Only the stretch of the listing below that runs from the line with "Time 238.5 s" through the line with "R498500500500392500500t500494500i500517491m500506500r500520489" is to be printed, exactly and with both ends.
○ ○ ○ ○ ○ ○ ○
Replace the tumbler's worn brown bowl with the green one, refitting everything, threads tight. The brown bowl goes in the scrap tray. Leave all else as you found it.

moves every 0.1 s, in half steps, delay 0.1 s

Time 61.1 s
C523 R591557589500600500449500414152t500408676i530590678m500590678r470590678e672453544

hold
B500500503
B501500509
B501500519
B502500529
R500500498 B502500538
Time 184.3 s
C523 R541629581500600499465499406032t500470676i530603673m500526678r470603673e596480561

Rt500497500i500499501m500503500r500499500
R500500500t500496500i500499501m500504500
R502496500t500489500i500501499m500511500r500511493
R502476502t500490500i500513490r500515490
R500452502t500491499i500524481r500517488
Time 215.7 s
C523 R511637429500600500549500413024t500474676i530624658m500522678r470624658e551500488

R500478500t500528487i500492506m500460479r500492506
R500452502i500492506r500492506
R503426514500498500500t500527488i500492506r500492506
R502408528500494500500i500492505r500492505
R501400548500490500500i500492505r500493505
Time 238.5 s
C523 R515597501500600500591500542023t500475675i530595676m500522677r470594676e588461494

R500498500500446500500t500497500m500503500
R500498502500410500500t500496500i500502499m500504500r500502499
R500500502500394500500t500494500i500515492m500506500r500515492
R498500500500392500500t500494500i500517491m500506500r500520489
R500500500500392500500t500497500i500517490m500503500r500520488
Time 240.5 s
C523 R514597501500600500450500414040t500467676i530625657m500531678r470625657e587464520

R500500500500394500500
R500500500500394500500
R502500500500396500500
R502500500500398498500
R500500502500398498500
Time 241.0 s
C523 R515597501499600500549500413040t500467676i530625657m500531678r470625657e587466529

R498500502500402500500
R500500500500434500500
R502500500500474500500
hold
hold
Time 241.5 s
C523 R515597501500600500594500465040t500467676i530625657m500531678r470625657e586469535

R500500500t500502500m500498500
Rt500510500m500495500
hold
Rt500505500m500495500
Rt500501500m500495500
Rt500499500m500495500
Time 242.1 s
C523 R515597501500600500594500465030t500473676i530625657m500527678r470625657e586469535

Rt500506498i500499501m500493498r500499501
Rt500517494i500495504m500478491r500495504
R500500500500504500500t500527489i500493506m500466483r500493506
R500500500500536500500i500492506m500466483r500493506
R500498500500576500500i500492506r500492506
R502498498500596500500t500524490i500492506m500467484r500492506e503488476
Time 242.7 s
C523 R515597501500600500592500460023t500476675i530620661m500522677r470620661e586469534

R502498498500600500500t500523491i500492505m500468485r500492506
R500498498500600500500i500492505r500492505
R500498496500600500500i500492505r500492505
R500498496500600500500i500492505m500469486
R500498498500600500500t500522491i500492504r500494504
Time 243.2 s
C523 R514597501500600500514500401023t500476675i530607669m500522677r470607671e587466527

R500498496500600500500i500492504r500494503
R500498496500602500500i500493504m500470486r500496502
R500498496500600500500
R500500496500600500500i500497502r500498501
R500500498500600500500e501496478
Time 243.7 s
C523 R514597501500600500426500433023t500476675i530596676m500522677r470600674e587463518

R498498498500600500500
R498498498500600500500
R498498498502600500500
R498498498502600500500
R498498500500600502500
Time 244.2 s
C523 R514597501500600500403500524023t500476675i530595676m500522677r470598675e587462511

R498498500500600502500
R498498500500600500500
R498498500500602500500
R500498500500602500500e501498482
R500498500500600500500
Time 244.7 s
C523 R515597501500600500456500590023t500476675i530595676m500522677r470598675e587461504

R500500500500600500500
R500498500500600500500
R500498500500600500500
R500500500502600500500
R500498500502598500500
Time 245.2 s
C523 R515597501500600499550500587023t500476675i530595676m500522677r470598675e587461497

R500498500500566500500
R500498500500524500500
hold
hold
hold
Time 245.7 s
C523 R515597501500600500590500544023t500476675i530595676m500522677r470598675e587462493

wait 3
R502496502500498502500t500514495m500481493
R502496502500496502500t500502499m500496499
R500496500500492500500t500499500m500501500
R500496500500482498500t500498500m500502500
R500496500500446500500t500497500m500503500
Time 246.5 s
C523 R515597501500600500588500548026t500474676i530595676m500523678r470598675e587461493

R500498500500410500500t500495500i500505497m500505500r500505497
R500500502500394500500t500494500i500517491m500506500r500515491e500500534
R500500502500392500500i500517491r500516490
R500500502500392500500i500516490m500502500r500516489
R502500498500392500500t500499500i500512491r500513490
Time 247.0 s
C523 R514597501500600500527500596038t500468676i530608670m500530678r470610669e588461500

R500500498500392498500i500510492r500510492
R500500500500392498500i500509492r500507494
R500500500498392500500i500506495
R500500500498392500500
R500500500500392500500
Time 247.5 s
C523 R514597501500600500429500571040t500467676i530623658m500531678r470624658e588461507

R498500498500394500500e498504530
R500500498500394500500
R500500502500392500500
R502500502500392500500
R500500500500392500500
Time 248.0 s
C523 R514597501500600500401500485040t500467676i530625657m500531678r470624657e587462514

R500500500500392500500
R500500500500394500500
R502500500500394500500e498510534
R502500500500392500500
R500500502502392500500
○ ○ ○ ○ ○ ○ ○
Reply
Time 238.5 s
C523 R515597501500600500591500542023t500475675i530595676m500522677r470594676e588461494

R500498500500446500500t500497500m500503500
R500498502500410500500t500496500i500502499m500504500r500502499
R500500502500394500500t500494500i500515492m500506500r500515492
R498500500500392500500t500494500i500517491m500506500r500520489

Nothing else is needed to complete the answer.